In the sixth count of its complaint, denominated "negligence," plaintiff asserts that defendant "had a duty to use reasonable care regarding the assigned accounts and the territory to be covered by the Plaintiff," and that when defendant "began a pattern of breaching [the contract] it did so in a willful, wanton, or reckless manner with a conscious and deliberate disregard for Plaintiff's business...." It is apparent that count six is, in essence, a reiteration of the claim for breach of contract, with the additional allegation that defendant breached the contract negligently.
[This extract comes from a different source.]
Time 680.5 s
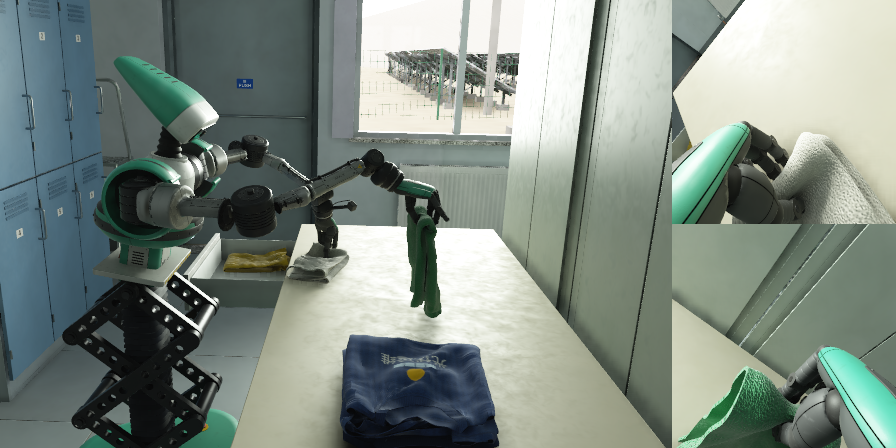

The purported negligent conduct was the very conduct that allegedly constituted a breach of the contract. Whether the conduct of the defendant was negligent or intentional is irrelevant in determining whether a breach of contract occurred. Thus, the allegation of negligence adds nothing which would give rise to a cause of action apart from the basic claim for breach of contract. It is therefore duplicative and the court is of the opinion that the claim should be dismissed. Plaintiff apparently alleges willful, wanton and reckless conduct in an attempt to obtain punitive damages. However, the separate claim for negligence is not necessary to plaintiff's ability to seek punitive damages and, being essentially duplicative of the breach of contract claim in count one, should be dismissed.[1]

Counts four and five of Furr's complaint allege intentional interference with both existing and prospective contractual relationships. Kent argues that the complaint is insufficient in that plaintiff failed to allege essential elements in those causes of action, *887 namely, the existence of a contractual relationship with a third party, the potentiality of a contractual relationship, and Kent's knowledge of such existing or prospective contractual relationships. The court, however, is of the opinion that Furr set forth its claims in counts four and five with sufficient detail to satisfy the Conley standard.

Despite this, however, the court is of the opinion that plaintiff's claims for interference with existing and prospective contractual relationships must be dismissed for reasons apart from the detail or specificity with which the claims were pleaded. Accepting the factual allegations in the complaint as true, the court notes that the parties agreed for Furr to act as a broker in the sale of defendant's products. A broker is an agent employed to make bargains or contracts on behalf of his principal for a commission or fee. 12 Am.Jur.2d Brokers § 1 (1964); Black's Law Dictionary 174 (5th Ed.1979). Thus the sales by Furr of Kent's products were transactions between the customer and Kent rather than between Furr and the customer. Any existing or prospective contractual relationships interfered with would thus, of necessity, be those of Kent and not Furr. Consequently, plaintiff cannot establish an essential element of the cause of action, the existence or likelihood of a contract between the plaintiff and a third party. See Lusher v. Becker Bros., Inc., 155 Ill.App. 3d 866, 108 Ill.Dec. 748, 509 N.E.2d 444 (1987). The court therefore concludes that counts four and five of the complaint should be dismissed.

For the reasons set forth herein, it is ordered that plaintiff's claims set forth in counts two through six of the complaint are dismissed but that defendant's motion to dismiss count one of the complaint is denied.

NOTES

[1] While plaintiff did not pray for punitive damages on count one, the court notes that plaintiff did allege that defendant willfully breached the contract. Therefore, the court's dismissal of count six will not prejudice any claim plaintiff may have for punitive damages.